Yes, they were in there and they are now removed. The service still seems to defy any type of classification however and does not show up on the FlexQoS graphs any more or the classification pies. (I'm currently running it at 23Mbit and there is nothing approaching that bandwidth use in either at the moment). Time to do a factory reset of settings?
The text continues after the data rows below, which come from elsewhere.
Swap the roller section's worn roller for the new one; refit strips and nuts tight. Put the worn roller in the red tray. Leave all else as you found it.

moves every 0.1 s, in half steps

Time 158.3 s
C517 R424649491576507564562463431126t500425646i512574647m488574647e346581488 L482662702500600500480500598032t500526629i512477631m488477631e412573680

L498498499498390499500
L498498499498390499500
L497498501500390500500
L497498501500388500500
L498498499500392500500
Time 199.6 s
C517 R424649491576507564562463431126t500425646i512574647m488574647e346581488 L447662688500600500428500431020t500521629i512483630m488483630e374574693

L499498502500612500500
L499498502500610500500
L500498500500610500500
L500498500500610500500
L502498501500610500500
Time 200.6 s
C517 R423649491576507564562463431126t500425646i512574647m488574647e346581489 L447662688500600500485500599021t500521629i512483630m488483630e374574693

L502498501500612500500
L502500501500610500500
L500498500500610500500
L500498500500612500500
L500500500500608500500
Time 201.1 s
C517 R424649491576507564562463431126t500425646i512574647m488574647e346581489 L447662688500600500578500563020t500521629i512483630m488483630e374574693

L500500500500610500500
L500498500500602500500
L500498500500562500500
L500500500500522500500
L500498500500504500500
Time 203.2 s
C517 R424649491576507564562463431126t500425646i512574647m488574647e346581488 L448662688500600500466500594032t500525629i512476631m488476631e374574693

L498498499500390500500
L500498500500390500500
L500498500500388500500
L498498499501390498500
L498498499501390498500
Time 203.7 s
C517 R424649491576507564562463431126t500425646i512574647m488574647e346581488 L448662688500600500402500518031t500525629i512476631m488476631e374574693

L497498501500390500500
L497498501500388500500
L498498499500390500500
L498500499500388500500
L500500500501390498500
Is it also disabled on the Gear Accelerator page? You may have to disable the feature as well.

 

[HappyMonkey]

Disabling this disabled QoS entirely. There doesn't appear to be a way of separately disabling it. Reenabling QoS then reenables gear acceleration

 

[dave14305]

Try:

nvram set bwdpi_game_list=
nvram commit
service "restart_qos;restart_firewall"

Then please run another flexqos debug to see if Net Control is back to 1:10.

 

[HappyMonkey]

Net Control back to 1:10 now

 

[dave14305]

Net Control back to 1:10 now

How about the missing traffic?

 

[HappyMonkey]

But the service still fails to register as using any bandwidth on the FlexQoS tab and the Classification tab despite clearly using 20Mbit on the bandwidth monitor tab.

 

[dave14305]

Let’s get all the data fresh again:

iptables -t mangle -nvL
tc filter show dev br0
tc -s class show dev br0 parent 1:

 

[HappyMonkey]

Output attached

 

[dave14305]

Output attached

Last one:

tc -s qdisc ls

Thanks

 

[HappyMonkey]

attached

 

[dave14305]

Everything looks normal, so I might suspect some oddities with the AX86U with the current Asus GPL (I have no proof, just speculation). I had similar unresolved issues reported from @slidermike and never really found where the traffic is going.

 

[HappyMonkey]

Grrrr! Thank you very much for your time on this one. It's very appreciated. I might try resetting back to factory settings and see if that bumps things back into place. I'm sure it's not this simplistic though!

 

[dave14305]

I might suggest 3 steps to try to isolate / report this:

1. Uninstall FlexQoS and see if your traffic gets detected properly or not in the Classification tab. This would point to a FlexQoS issue.
2. Install the stock firmware which is also based on GPL 42095 and see if the traffic is showing up in the tc command output (assuming you set the same QoS priorities).
3. If it seems to work in #2, it might be an issue with Merlin’s build or the components he got from Asus. If it doesn’t work in the stock GPL, you can report it to Asus via their Feedback page.